Velti is Working on a Mobile “Do Not Track” List

Velti plans to announce two new initiatives aimed at helping mobile advertisers get ahead of data collection and privacy concerns, according to a source who was briefed by the company.

My source says Velti, a publicly traded mobile ad company, is working on the first “Do Not Track” list built for mobile. Consumers should be able to direct their smartphone browsers at a specific Do Not Track website, which will build a “fingerprint” for that phone adding it to a list of devices that will be blocked from ad targeting.
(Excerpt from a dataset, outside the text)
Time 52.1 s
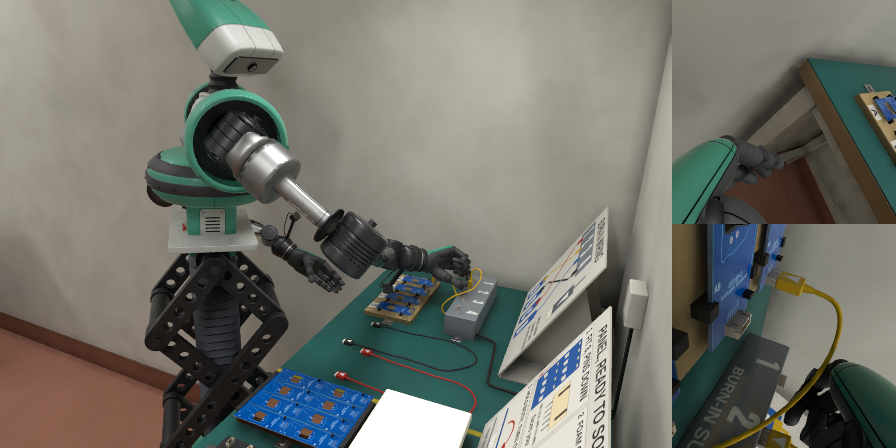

Velti is working with partners to finalize these plans, but it might announce the Do Not Track feature this week, at the Mobile World Congress event in Barcelona.

Attention has been growing around this issue, especially in the last few days, with the Obama Administration proposing a Privacy Bill of Rights that encourages Do Not Track efforts. A number of technology companies have been talking up their support for Do Not Track (probably because self-policing within the industry is more attractive than government regulation). For example, mobile ad network Jumptap noted that it already supports Mozilla’s version of this technology.

At the same time as it’s working on a way for consumers to opt out, my source says Velti has also developed plans for a new way to track smartphone owners — specifically one that doesn’t require a UDID (the long string of letters and numbers that’s unique to each iPhone).

Last fall, Apple revealed that it would be phasing out the use of UDIDs (presumably in response to security and privacy concerns). That could become a serious hurdle for mobile ad networks, which use UDIDs to identify their users, as well as other mobile technologies. A number of companies have been trying to find workarounds. Velti’s new technology will allow for ad targeting without a UDID, my source says.

Velti declined to comment on this story.